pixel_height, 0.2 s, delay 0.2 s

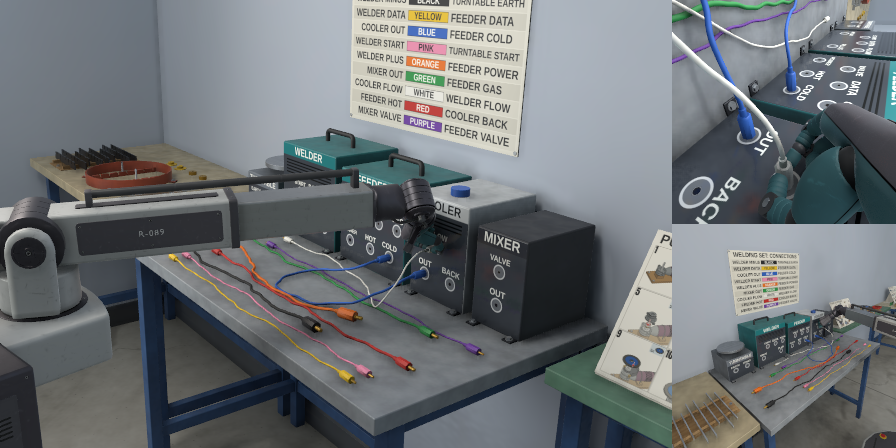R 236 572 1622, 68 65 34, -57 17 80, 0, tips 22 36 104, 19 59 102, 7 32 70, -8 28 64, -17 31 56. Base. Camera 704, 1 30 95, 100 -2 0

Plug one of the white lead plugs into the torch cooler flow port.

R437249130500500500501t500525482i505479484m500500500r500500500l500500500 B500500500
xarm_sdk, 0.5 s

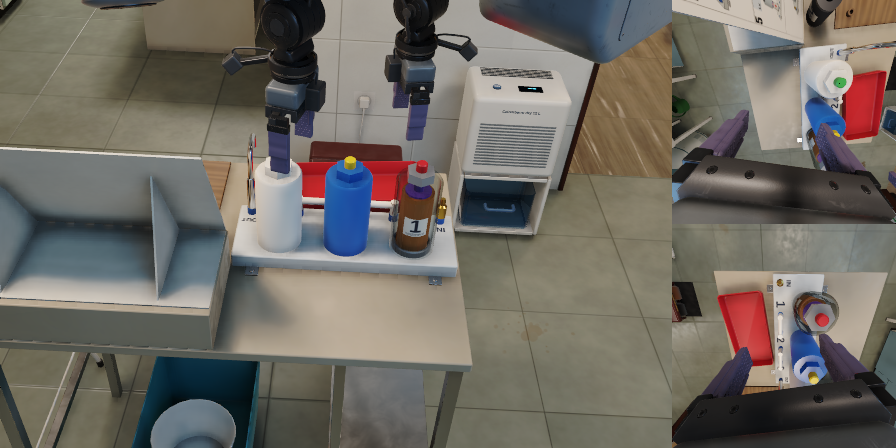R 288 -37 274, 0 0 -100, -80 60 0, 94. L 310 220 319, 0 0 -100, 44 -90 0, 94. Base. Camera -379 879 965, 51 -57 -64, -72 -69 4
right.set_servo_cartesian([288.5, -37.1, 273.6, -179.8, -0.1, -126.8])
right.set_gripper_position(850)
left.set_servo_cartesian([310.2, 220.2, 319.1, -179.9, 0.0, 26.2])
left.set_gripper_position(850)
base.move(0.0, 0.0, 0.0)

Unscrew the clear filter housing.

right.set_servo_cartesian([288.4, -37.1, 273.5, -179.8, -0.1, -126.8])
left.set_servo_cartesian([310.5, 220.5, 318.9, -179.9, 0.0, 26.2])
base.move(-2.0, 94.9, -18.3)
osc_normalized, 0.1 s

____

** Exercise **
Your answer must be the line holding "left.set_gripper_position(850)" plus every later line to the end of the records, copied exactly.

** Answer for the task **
left.set_gripper_position(850)
base.move(0.0, 0.0, 0.0)

Unscrew the clear filter housing.

right.set_servo_cartesian([288.4, -37.1, 273.5, -179.8, -0.1, -126.8])
left.set_servo_cartesian([310.5, 220.5, 318.9, -179.9, 0.0, 26.2])
base.move(-2.0, 94.9, -18.3)
osc_normalized, 0.1 s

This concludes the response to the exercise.